Shasta Groene said her nightmare began when she was awakened, tied up and carried with her 9-year-old brother to a waiting pickup truck.

“This little girl really went through more than any little girl should ever have to think about,” Wolfinger said Tuesday.

Darlene Torres, Shasta’s grandmother, said Duncan has no known connection to the family. “Nobody in the family has ever seen this man before. Ever,” Torres told CBS’ “The Early Show” Wednesday.

'Doing really good'
Misty Cooper, Shasta’s aunt, said Shasta “seems to be doing really good right now,” but that the family has not spoken to the girl about her ordeal. “We just go on with every day, normal things,” Cooper said.

Image: Shasta Groene and her father
Kootenai County Sheriff's Dept. / AP
Shasta Groene is reunited with her father, Steven Groene, in this photo released Monday.

And Shasta's father, Steven Groene, made comments calling on more vigilance to prevent such crimes from happening.

“There's been so many times I've seen the news announce sex offenders being released into the community,” Groene said in a Wednesday news conference.

“People need to contact their congressmen, their senators, and even the president. There's a lot more that can be done.”

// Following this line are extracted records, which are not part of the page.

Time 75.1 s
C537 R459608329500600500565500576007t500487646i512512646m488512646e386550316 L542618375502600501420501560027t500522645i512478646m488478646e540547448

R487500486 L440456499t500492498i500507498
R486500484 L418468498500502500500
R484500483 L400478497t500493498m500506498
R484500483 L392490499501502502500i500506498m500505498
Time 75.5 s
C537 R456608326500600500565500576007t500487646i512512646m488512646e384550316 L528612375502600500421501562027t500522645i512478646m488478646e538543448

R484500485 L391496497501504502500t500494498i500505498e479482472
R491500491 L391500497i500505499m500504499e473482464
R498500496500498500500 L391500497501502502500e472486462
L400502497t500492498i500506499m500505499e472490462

“These people are put in their position by us, are supposed to be working for us, and they are not doing their jobs whatsoever,” he said.

Taken to three campsites
Shasta told Maskell she had never seen Duncan before.

She was awakened at her home and watched as her mother Brenda Groene, 13-year-old brother Slade and Mark McKenzie, her mother’s boyfriend, were tied up, the document said. She and Dylan were also bound and placed in the pickup truck. The children were later transferred to a stolen red Jeep and taken to the first of three campsites, she said.

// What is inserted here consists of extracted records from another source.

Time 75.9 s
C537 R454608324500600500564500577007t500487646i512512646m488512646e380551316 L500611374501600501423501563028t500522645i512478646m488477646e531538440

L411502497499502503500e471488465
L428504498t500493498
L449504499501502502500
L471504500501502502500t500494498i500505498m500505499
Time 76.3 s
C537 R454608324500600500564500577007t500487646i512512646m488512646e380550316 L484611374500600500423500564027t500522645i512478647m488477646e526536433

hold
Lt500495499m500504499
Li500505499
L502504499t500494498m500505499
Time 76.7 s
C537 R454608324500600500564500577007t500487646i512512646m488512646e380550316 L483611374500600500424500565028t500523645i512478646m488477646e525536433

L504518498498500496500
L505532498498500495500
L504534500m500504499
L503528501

The affidavit does not mention the beating deaths of the girl’s family or whether she witnessed the killings. It also did not say if she witnessed what happened to Dylan.

Duncan was shackled and appeared unshaven and choked up as he quietly answered Magistrate Judge Scott Wayman during a brief appearance Tuesday via video link.

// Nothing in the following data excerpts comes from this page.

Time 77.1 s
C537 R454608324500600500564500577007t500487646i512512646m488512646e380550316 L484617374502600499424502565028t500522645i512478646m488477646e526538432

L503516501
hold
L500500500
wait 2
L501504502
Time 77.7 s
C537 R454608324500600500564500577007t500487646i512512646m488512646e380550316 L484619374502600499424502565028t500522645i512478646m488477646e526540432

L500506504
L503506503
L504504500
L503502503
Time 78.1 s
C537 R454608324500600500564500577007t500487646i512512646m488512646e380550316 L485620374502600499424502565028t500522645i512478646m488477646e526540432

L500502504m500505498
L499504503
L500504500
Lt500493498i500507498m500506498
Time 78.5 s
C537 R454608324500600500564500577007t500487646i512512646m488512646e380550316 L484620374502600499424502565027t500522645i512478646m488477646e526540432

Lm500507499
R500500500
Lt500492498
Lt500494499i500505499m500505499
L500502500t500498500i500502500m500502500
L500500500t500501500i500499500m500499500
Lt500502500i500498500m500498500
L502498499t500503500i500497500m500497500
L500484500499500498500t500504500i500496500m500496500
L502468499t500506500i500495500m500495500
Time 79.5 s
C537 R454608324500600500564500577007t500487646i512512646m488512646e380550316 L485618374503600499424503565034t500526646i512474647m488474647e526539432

“Really, is it possible not to be frustrated at the way events have unfolded in this case?” Fargo Police Chief Chris Magnus asked Tuesday at a news conference.

Spotted in Montana town
Duncan was described as relaxed and clean-cut when he stopped at a store in the western Montana logging community of St. Regis more than a month ago for gas and a 12-pack of Bud Light.

He chatted with attendant Jackie Allen for nearly 15 minutes, peppering her with questions about area parks and campgrounds and asking for directions to nearby communities.

Allen said she was “shocked and stunned” to learn that the man she said visited her store was Duncan. “I know people can fool you, but he was a really clean-cut and relaxed guy,” Allen said. “It’s just kind of shocked me. I still don’t know what to think.”

Like others in the timber town of about 300 near the Idaho state line, Allen had been on the lookout for Dylan and Shasta since they were reported missing six weeks ago.

Posters with their photos hung in nearly every business in town. And though hundreds of tourists pass through every day en route to Glacier National Park, residents watched for any suspicious people or activities.

After Duncan’s arrest, business owners meticulously paged through fishing licenses and other records, checking to see if he’d stopped in their establishments.

“You hate for this kind of thing to happen anywhere, but especially for it to happen close to home,” said Laura Palmer, a St. Regis gift shop employee and longtime resident.

The Associated Press contributed to this report.